In Europe, the United States, and other countries, important progress has been made in reducing the dramatic impact of Covid-19 on key sectors of the population, but in part of Africa, Latin America, Asia and the Middle East, the situation of the The devastating effects of the pandemic continue to severely affect large sectors of the population and the economy, including the food and agricultural reality.

This was one of the topics discussed at the recent meeting of Ministers of Foreign Affairs and International Cooperation held at the end of June in the southern Italian city of Matera, within the framework of the G20 and under the Presidency of Italy, in which the addressed the issue of food sustainability in light of the effects of Covid-19.

One of the approved initiatives was the creation of a Coalition in favor of food that allows multilaterally, or a group of countries, and even bilaterally, to find common paths based on successful practices that different countries have carried out throughout of this period beginning in early 2020.

The idea of ​​the Food Coalition is a clear signal that each country, alone, will not be able to get out of the difficulties that the pandemic caused or aggravated.

This initiative has been part of a broad debate within FAO to identify ways to address the potential worsening of poverty and hunger due to the effects of Covid-19.

According to FAO data, to the 690 million people who go hungry , (according to figures announced in July 2020), as a result of Covid-19, more than 100 million could be added, which would move away from the goal proposed in 2015 by more than 150 heads of state to eliminate hunger and poverty by 2030.

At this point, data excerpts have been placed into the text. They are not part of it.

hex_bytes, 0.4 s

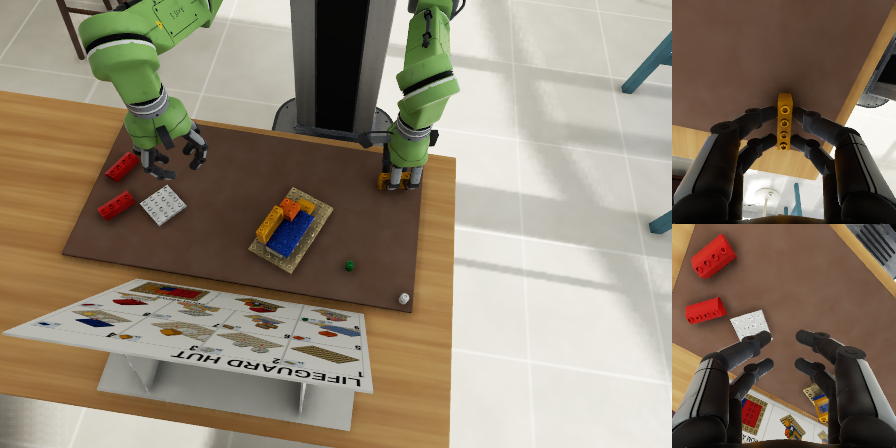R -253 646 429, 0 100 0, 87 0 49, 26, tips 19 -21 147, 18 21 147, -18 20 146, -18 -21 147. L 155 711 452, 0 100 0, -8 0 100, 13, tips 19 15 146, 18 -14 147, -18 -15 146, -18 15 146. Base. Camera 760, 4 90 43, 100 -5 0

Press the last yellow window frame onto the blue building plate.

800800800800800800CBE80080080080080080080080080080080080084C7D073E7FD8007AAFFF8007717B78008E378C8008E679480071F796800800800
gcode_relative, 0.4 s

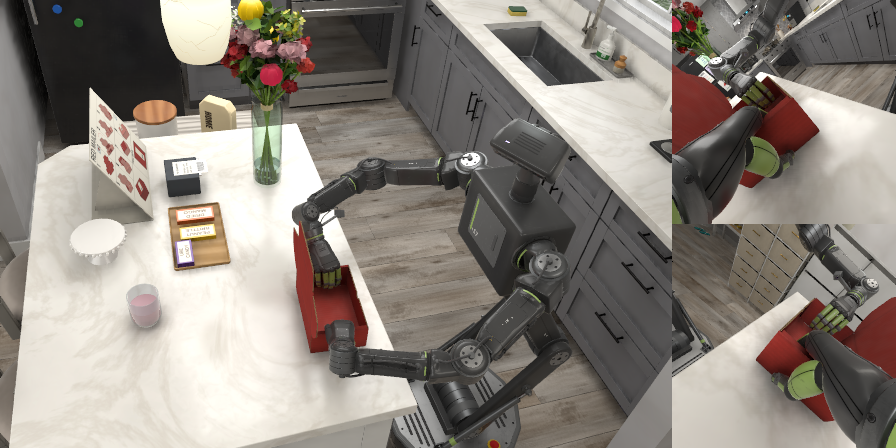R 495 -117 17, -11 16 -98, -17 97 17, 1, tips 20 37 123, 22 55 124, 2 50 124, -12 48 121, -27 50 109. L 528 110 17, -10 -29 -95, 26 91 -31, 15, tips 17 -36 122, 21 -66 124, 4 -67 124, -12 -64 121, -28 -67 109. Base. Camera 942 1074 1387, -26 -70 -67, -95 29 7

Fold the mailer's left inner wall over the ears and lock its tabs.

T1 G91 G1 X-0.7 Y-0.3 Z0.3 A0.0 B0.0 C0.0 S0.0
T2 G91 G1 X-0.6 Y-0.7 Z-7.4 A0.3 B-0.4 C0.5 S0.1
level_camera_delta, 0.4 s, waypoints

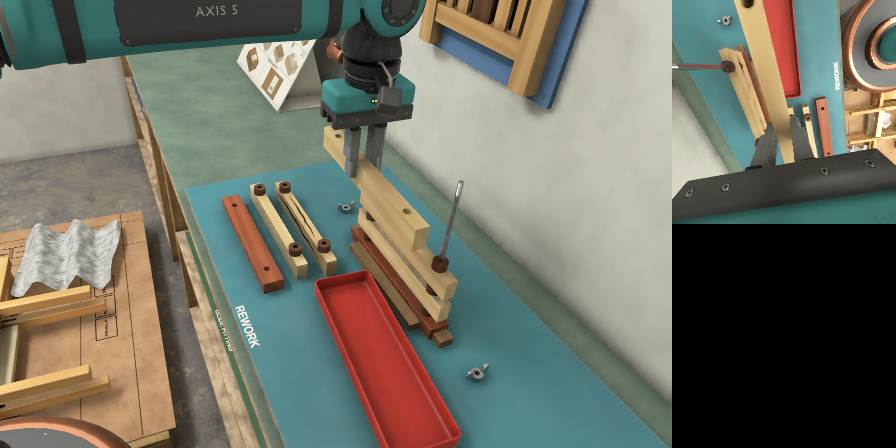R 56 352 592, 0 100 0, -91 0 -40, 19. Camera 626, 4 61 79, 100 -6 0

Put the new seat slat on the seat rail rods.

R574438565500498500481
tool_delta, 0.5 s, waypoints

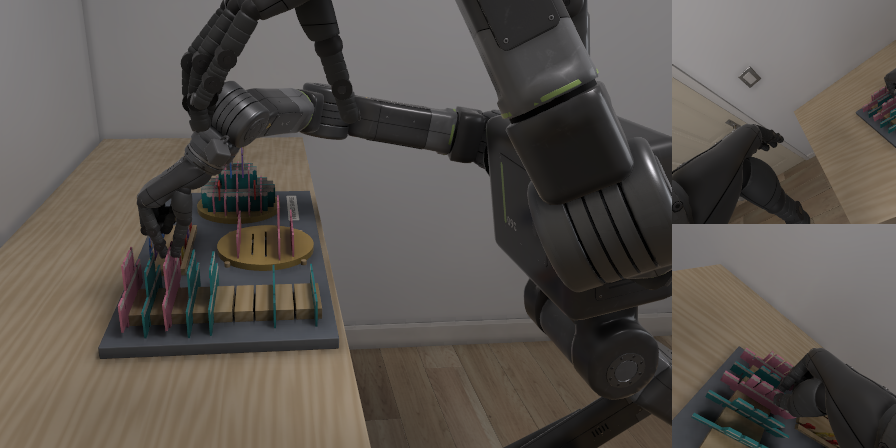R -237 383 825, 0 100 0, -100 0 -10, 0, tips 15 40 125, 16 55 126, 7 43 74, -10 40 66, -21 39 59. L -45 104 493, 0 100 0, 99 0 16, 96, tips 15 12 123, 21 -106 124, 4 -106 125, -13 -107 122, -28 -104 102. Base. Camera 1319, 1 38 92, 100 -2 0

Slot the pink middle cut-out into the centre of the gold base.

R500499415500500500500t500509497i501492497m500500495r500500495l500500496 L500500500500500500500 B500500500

On the contrary, if we continue on this path, in 2030, more than 840 million could be going hungry around the world despite the efforts that are being made.

It is about building a coalition that takes into account the aspects of food sustainability, health, the environment and the economy in a common vision, jointly and flexibly.

Precisely, the participation of the different public and private actors was one of the issues they faced during the aforementioned G20 meeting in Italy , which is why a call was launched for joint initiatives, global or regional, that allow to be summarized in the meeting of the G20 Agriculture Ministers to be held in mid-September in Florence, Italy.

This process of joining forces and articulating common plans and actions, leaving certain areas of isolation that Covid-19 has generated between countries and regions, should allow, for example, small producers in less developed countries to act directly with markets of developed countries, a reflection being carried out by countries and producer groups in Europe, the United States, and some African countries.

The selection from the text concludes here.